LameMP3 on Power9

Phoronix published some benchmarks of various pieces of software running on a Power9 Talos II system. One of the benchmarks uses LameMP3 to encode a WAV into a MP3. I remember this from a few decades ago, ripping music from CDs and searching for the passing the right options in order to get the best sounding MP3s.

The Phoronix benchmark showed Lame encoding took about 67 seconds, which was twice as long as the fastest machine tested (lower is better).

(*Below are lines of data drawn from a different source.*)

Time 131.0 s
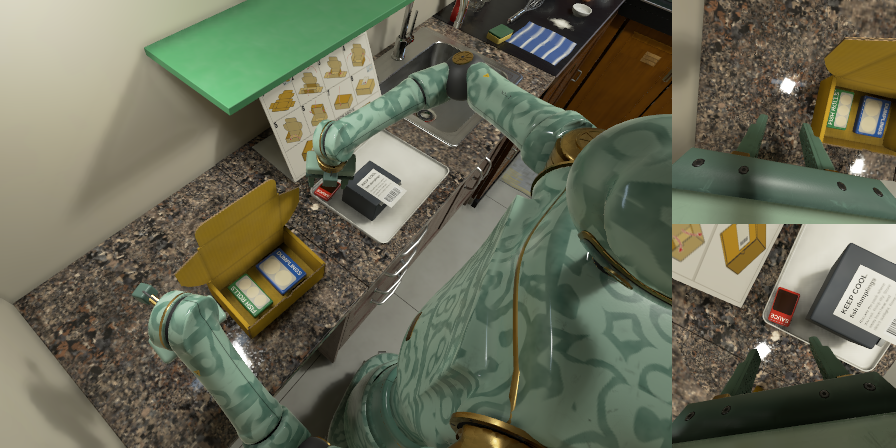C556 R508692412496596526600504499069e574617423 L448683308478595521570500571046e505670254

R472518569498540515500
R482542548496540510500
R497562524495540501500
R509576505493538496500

Modern processors are all quite competitive, so a factor of two difference suggests something fishy was going on.

tl;dr: A boost of over 700% was achieved through a few minor changes.

LameMP3 encoding time

Reproducing the benchmark

The OpenBenchmarking.org project tells us how LameMP3 is benchmarked:

echo "#!/bin/sh
./lame_/bin/lame -h \$TEST_EXTENDS/pts-trondheim.wav /dev/null 2>&1
echo \$? > ~/test-exit-status" > lame
chmod +x lame

It also shows the flags used when configuring:

./configure --prefix=$HOME/lame_ --enable-expopt=full

We will use the same test file:

$ wget https://www.phoronix-test-suite.com/benchmark-files/pts-trondheim-wav-3.tar.gz
$ tar xf pts-trondheim-wav-3.tar.gz

LameMP3 is hosted on SourceForge, and even had a release last year. First, we needed a baseline:

$ wget https://jaist.dl.sourceforge.net/project/lame/lame/3.100/lame-3.100.tar.gz
$ tar xvf lame-3.100.tar.gz
$ cd lame-3.100
$ ./configure --prefix=$HOME/lame-baseline --enable-expopt=full
$ make && make install
$ time ~/lame-baseline/bin/lame -h ~/pts-trondheim-3.wav /dev/null
real	1m22.137s
user	1m22.031s
sys	0m0.040s

82 seconds!

The system I am testing on is a development box, so things like frequency and pre-production hardware can account for variances between the Phoronix tests and these numbers.

Speeding it up

I took a look at the build output, and I noticed something was missing:

gcc -DHAVE_CONFIG_H -I. -I.. -I../include -I. -I../mpglib -I.. -MT encoder.lo \
-MD -MP -MF .deps/encoder.Tpo -c encoder.c  -fPIC -DPIC -o .libs/encoder.o

There are no optimisation flags! Something was going wrong in the build process to cause no flags to be omitted. Building with optimisation on is very important for fast running code.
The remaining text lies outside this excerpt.